Malarkey, I say, and today most folks seem to agree. Most homes with a gundog or two now allow them inside. Our dogs are part of the family. And I believe this is a turn for the better. Here are five reasons why.

1. A Stronger Bond
No matter how often you get a dog out of the kennel, nothing beats the 24/7 bond achieved through having a dog in the house. I find house dogs therefore tend to have a higher desire to please, assuming the pack leader/follower dynamic remains intact. The only risk here is allowing an alpha-personality dog to feel he's become your equal.

2. Better Communication
The dog is with you all day—you know him and he knows you. You've learned to read one another, which fosters better lines of communication. This has fantastic implications for training. When you're teaching the dog something new, he's better able to understand what you hope to convey, and his body language tells you whether the message is getting through or adjustments are in order.

3. Healthier Children
Kids can share in the care and training of a house dog, learning responsibility. And children who grow up with dogs in the house tend to develop fewer allergies.

4. Better Socialization
Yes, there are plenty of well-socialized kennel dogs. But it takes a committed effort.
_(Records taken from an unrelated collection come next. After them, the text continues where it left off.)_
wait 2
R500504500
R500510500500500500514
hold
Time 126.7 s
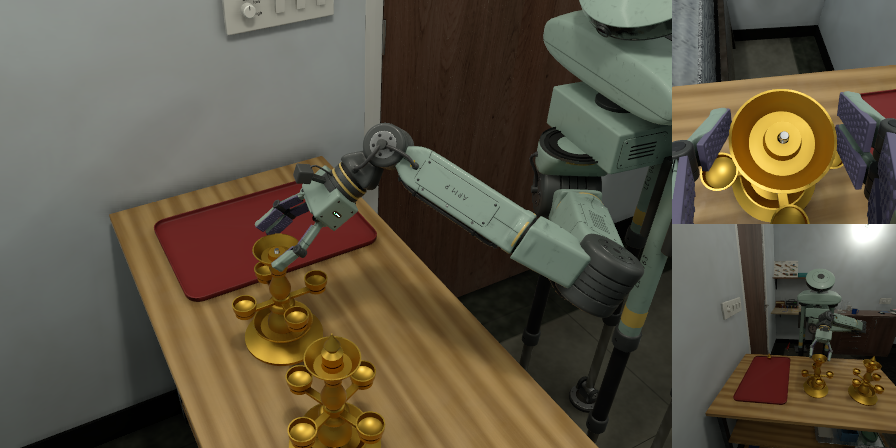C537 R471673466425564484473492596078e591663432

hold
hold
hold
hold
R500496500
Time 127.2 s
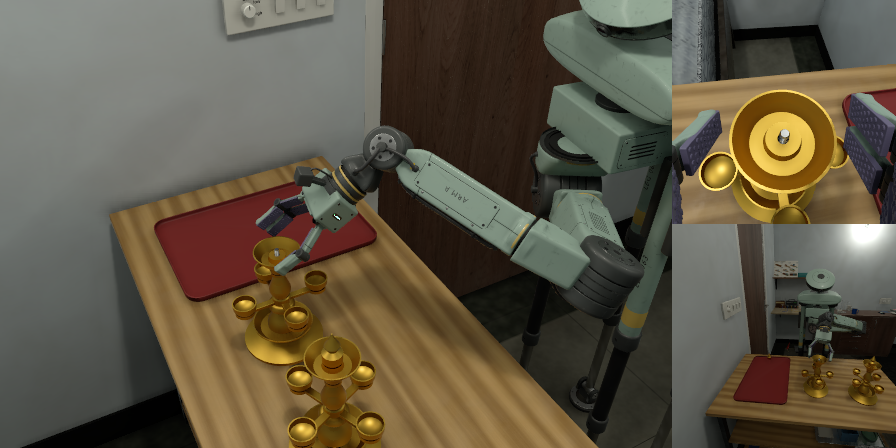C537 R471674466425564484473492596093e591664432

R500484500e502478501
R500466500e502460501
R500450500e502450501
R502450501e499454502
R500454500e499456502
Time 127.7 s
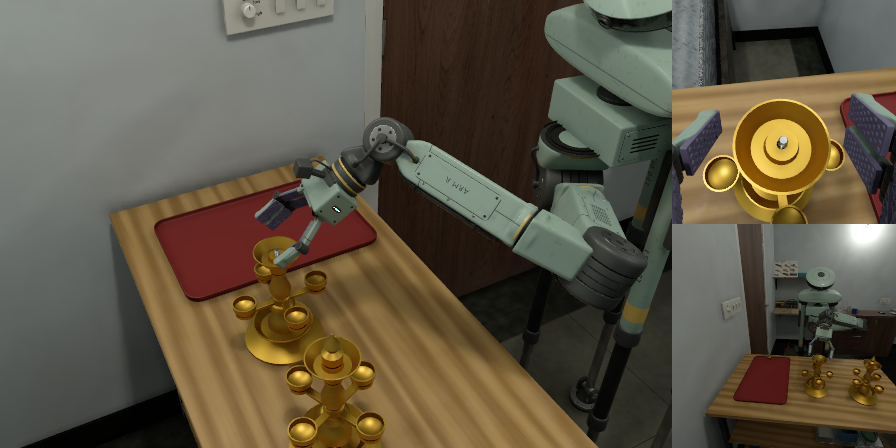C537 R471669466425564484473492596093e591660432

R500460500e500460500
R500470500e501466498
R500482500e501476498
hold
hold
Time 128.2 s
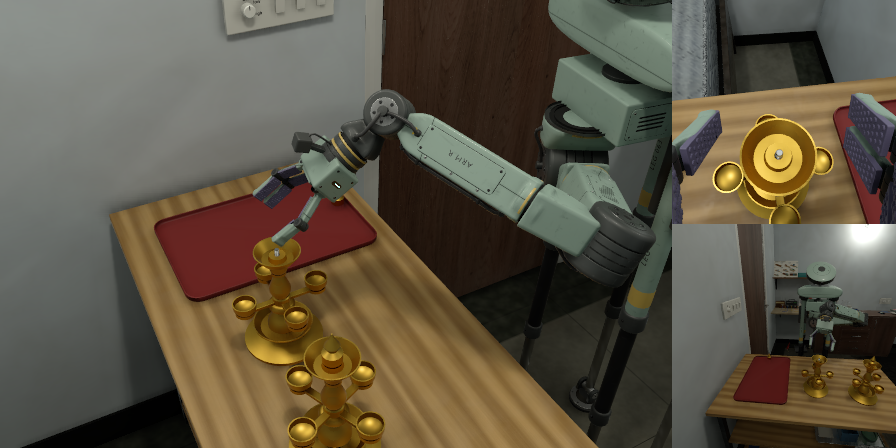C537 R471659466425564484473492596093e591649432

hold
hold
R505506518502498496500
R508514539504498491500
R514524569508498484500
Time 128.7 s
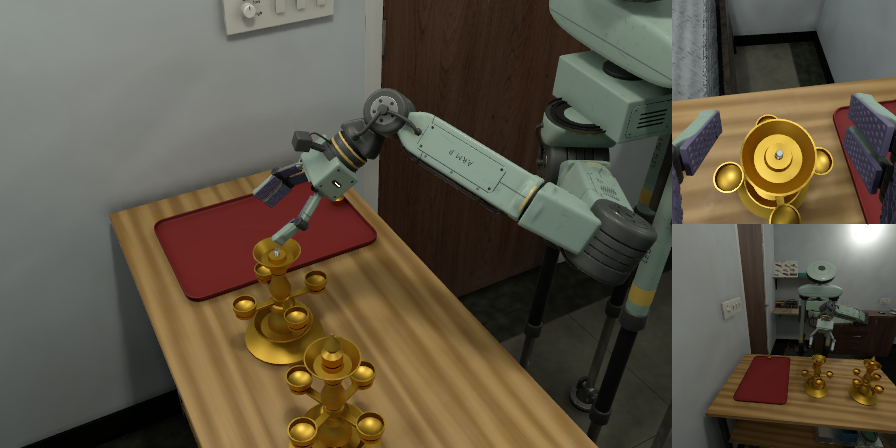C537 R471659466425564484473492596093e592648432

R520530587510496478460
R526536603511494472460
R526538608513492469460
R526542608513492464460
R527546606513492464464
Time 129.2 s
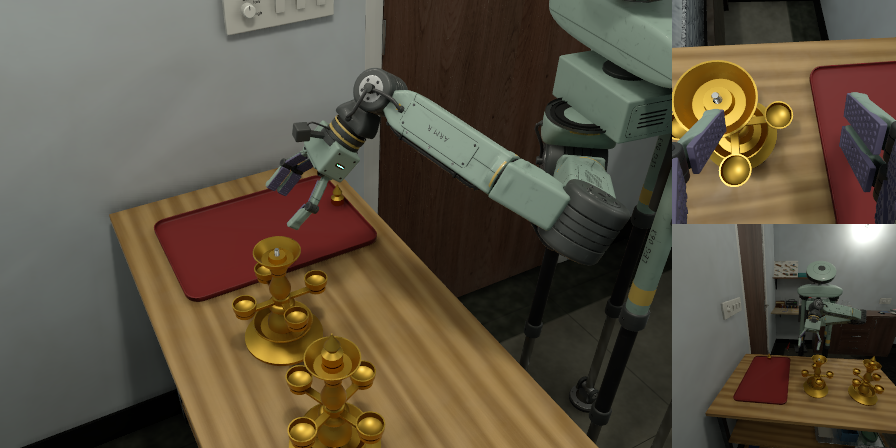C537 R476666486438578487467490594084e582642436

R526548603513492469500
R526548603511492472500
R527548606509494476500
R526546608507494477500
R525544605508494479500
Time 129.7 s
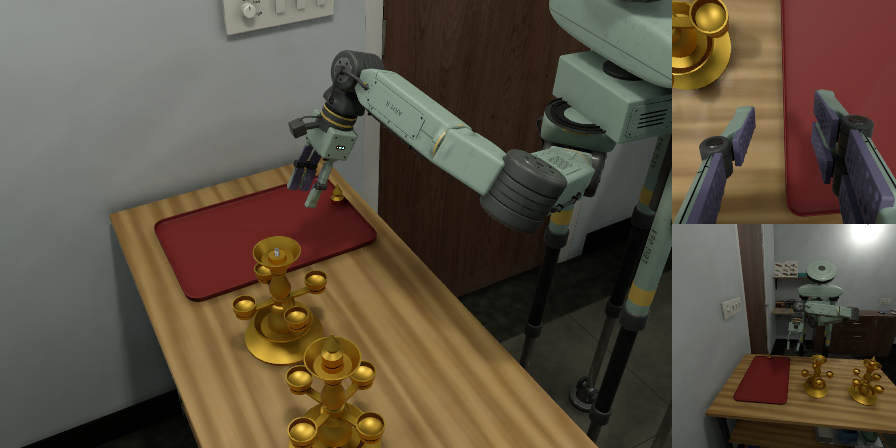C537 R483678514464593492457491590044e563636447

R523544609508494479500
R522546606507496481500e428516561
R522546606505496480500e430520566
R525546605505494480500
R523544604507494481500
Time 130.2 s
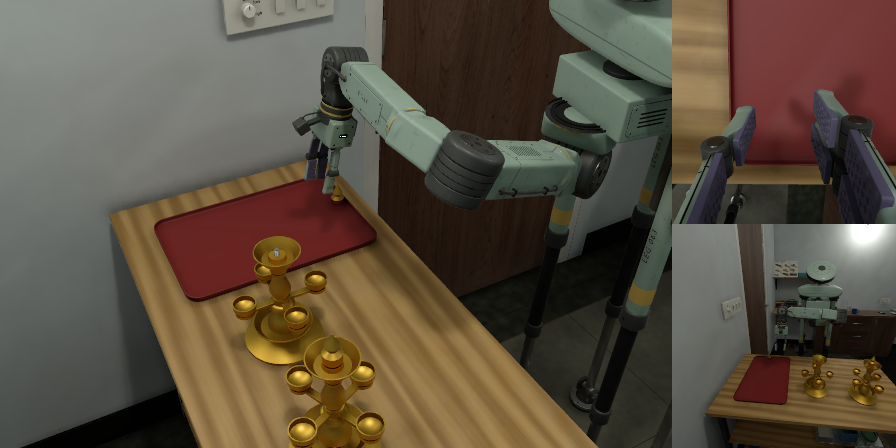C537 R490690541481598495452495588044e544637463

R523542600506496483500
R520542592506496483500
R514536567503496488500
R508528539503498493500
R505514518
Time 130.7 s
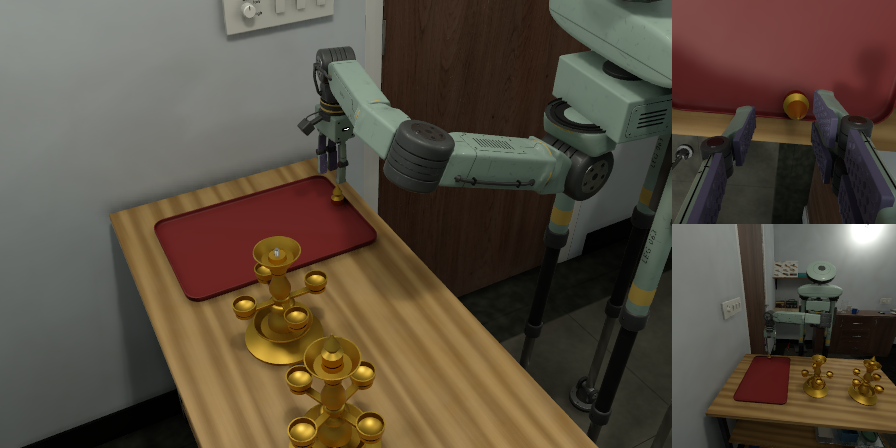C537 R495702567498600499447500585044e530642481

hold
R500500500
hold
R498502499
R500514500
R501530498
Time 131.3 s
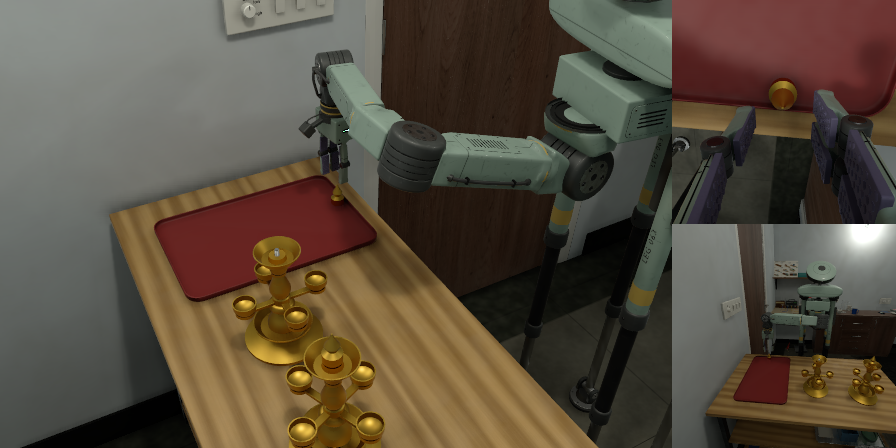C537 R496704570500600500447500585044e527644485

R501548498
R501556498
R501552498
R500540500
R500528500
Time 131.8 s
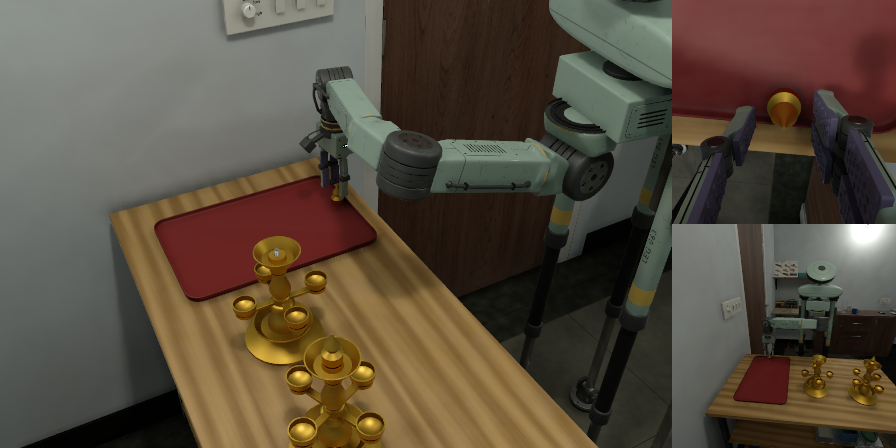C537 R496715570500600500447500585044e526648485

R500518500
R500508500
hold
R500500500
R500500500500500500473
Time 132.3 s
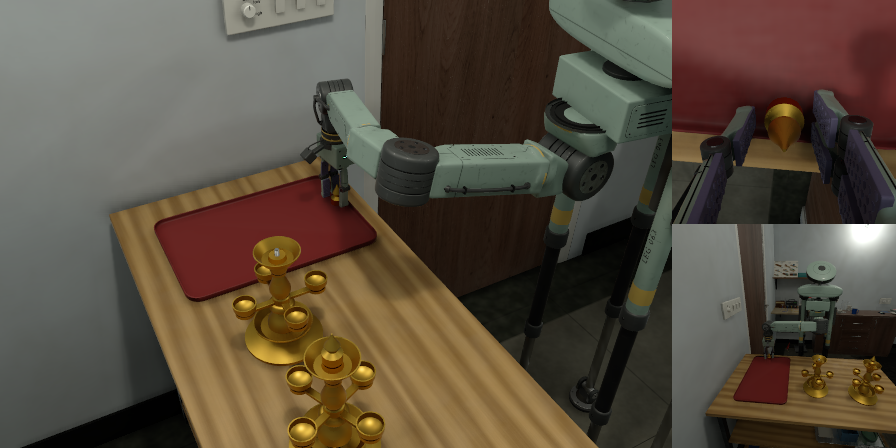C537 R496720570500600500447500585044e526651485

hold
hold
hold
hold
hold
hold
The same goes for house pets, but a dog in the home gains social skills more easily, simply by being in your presence. And a socialized dog—especially if the process began at 8 weeks—is more comfortable with new situations and people; more confident (important for hunting and tackling new training lessons); and just a more pleasant animal to be around in general.

5. It's Just More Fun
Is there a more satisfying sound than the clicking of gundog's paws across a hardwood floor? A fuller way to enjoy their all-too-brief lives with us? The sporting breeds aren't just suited to making the hunt a more enjoyable, productive experience. Their companionship greatly adds to our lives during the eight months we aren't hunting—why kennel them and lose out on this experience? Truly I can't imagine life without a bird dog following me around the home.